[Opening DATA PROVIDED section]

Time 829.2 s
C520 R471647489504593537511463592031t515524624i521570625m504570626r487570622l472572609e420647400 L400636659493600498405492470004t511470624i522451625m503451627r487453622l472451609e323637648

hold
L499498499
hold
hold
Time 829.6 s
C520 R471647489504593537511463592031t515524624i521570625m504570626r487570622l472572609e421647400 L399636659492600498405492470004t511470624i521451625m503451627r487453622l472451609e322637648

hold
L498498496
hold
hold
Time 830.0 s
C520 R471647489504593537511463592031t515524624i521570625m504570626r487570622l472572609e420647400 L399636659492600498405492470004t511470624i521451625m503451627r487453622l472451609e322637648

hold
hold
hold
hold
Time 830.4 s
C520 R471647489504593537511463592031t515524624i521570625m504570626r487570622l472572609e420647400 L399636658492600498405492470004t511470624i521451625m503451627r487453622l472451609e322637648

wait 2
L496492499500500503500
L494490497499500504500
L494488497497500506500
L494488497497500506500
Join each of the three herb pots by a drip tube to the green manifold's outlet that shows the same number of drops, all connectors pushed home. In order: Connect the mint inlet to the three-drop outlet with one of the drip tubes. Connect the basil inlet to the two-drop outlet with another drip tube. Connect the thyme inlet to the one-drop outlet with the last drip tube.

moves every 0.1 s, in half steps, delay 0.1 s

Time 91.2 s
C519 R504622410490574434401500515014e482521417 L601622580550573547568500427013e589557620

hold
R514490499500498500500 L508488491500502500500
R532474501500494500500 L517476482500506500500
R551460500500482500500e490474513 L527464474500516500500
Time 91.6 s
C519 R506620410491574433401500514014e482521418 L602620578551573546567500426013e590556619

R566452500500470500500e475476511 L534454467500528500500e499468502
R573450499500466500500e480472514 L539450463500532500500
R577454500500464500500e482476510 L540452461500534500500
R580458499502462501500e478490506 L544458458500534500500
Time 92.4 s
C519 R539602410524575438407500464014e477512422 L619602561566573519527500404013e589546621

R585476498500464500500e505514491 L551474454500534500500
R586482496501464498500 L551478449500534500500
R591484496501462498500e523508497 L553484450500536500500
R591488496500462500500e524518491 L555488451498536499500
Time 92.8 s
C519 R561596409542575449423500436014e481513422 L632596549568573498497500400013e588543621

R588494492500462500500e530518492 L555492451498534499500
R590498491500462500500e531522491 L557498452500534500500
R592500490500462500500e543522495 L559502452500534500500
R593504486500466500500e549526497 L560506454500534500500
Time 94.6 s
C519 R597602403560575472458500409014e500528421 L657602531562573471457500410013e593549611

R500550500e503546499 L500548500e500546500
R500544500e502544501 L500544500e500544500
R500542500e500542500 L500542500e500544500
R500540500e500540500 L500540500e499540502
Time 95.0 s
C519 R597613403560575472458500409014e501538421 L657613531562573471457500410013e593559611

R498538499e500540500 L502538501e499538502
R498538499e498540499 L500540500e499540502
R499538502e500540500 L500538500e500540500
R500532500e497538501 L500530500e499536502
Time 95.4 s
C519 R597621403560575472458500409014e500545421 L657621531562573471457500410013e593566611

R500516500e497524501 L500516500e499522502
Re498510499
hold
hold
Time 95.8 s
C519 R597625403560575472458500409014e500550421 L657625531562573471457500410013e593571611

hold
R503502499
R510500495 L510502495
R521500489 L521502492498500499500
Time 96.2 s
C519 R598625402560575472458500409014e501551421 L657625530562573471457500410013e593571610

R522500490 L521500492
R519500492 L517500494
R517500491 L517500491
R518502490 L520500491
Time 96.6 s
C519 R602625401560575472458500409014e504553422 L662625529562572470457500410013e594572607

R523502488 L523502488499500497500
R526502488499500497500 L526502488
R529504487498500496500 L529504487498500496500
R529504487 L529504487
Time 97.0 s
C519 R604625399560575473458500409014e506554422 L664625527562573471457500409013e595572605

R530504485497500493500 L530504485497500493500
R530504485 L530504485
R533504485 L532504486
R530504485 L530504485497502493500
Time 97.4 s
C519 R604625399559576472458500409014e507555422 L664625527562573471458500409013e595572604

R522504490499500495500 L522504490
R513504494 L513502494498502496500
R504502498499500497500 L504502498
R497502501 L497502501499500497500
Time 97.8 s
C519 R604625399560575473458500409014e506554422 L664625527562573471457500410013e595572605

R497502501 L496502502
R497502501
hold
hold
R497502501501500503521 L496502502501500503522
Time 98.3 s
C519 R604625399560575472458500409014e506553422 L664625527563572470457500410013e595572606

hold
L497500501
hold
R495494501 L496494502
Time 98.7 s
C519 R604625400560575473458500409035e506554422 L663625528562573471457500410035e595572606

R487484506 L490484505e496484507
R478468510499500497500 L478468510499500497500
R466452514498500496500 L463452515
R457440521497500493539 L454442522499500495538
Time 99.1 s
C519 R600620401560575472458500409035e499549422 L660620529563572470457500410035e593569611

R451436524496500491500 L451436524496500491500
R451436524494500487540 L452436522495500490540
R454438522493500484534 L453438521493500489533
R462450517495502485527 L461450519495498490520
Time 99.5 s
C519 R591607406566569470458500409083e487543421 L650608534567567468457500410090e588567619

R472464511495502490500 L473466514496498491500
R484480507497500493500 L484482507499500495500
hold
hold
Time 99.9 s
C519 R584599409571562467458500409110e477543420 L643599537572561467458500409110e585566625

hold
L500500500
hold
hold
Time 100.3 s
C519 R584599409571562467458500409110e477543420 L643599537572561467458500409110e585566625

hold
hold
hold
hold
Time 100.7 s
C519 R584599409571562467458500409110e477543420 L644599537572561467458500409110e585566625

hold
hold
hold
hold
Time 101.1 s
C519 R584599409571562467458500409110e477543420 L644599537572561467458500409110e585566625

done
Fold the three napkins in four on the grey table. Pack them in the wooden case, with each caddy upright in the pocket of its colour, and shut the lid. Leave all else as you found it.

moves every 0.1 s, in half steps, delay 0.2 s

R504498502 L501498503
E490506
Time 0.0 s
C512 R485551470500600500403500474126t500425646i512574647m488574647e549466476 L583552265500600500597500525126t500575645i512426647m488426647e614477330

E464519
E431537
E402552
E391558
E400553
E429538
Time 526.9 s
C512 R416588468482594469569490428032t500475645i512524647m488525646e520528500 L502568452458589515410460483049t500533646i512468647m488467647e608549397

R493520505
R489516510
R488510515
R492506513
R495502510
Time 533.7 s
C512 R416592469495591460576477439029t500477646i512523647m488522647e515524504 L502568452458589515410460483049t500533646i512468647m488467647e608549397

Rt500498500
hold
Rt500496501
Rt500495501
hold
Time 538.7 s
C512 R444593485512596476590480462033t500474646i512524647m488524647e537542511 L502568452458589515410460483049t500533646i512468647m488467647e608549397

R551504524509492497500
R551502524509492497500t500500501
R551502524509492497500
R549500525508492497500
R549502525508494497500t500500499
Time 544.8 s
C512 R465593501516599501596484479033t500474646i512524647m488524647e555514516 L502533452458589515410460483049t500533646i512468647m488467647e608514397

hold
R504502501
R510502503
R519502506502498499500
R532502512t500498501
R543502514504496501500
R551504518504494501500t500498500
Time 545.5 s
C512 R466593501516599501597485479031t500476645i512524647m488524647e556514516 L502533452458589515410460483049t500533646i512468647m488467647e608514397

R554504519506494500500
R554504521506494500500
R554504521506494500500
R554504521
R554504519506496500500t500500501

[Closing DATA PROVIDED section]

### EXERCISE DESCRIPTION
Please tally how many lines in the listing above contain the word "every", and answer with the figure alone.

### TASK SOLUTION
2